While VC funding holds steady, look at the trend to see where the money is moving

This analysis is solely the work of the author. It has not been edited or endorsed by GLG.
Analysis By:
Bradley Townsend
Chief Financial Officer, Advanced Interactive Systems, Inc.
Implications: Many recent articles have argued and discussed the slowdown in VC funding; from Austin Ventures' recent investor funding return to misguided year-over-year statistics that truly point to an IPO slowdown.  The title of this article is misleading, as the content points towards a more meaningful outcome.

Analysis:

So it appears year-over-year investment by venture capital firms, whether a stand along company or a branch of a large hi-tech corporation, has been consistent in forging ahead with pledged capital.  But the real story in this article is where the funds are going. Here’s the rundown-

Biotech down 5% at $1.1B (18% of dollars invested)

Software down 19% at $1.1B

Internet received another $1.1B (17% of the vesting market)

Medical Devices increased 12% to $640M

Energy had a 6 year high at $575M

Telecomm had a 4 year high at $850M

The significance is Biotech is ranked first for total invested, jumping over software; while software received the lowest funding level in 10 years.  Why the movement? While for one, many software companies are moving toward hosted platforms, which count toward internet funding.  Secondly, the biotech industry usually requires large, long-term investments for development.  It will be interesting to watch the energy sector, as fuel pricing have recently begun to cool.

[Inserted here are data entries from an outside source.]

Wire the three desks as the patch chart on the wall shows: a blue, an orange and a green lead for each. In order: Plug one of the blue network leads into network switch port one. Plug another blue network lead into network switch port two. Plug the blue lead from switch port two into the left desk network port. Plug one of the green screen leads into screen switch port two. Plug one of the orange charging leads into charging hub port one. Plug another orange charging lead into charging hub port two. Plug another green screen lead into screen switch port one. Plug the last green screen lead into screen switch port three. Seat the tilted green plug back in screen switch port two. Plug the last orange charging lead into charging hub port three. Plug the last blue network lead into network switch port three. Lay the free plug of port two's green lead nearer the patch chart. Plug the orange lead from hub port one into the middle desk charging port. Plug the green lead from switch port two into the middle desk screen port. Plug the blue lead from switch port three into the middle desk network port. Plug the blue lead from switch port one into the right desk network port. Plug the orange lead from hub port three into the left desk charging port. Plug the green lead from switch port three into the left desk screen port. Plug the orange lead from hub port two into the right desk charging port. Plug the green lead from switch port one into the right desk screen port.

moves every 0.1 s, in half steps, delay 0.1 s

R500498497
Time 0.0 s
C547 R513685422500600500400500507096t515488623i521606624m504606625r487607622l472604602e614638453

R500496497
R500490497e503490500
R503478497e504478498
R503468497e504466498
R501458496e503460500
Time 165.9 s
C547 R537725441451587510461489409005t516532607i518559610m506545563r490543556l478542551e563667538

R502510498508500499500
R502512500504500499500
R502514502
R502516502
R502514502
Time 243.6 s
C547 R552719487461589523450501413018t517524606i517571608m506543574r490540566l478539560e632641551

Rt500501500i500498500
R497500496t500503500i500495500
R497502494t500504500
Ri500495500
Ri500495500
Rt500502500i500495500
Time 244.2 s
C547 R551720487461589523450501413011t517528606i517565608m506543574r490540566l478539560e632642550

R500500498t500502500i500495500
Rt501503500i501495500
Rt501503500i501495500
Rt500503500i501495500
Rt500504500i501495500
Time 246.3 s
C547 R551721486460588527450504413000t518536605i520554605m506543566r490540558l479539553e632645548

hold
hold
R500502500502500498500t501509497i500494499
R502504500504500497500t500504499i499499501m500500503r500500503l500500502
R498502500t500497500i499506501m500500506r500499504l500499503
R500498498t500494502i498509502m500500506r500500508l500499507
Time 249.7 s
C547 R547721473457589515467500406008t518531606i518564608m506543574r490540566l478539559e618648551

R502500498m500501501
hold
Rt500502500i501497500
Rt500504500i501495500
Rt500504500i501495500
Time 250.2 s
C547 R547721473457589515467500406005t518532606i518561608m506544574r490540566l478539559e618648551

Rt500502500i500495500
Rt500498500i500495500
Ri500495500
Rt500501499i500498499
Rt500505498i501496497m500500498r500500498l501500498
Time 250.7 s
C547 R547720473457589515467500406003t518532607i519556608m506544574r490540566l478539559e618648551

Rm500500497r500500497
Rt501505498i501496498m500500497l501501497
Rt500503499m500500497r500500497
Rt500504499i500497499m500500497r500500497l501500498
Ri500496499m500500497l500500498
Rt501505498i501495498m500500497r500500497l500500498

Further, statistics point towards an increase in early start-up companies (up 10%), while expansion stage (B-round) fell 10% year-over-year, and late stage fell 13% for the same period.  It appears that with exit strategies changing from IPO to acquisition, attention has turned towards the young fledgling that has increased the most valuation with the growth of the company.

While some of these statistics can be misleading due to overlie of sectors, what will be interesting to watch is if this trend continues.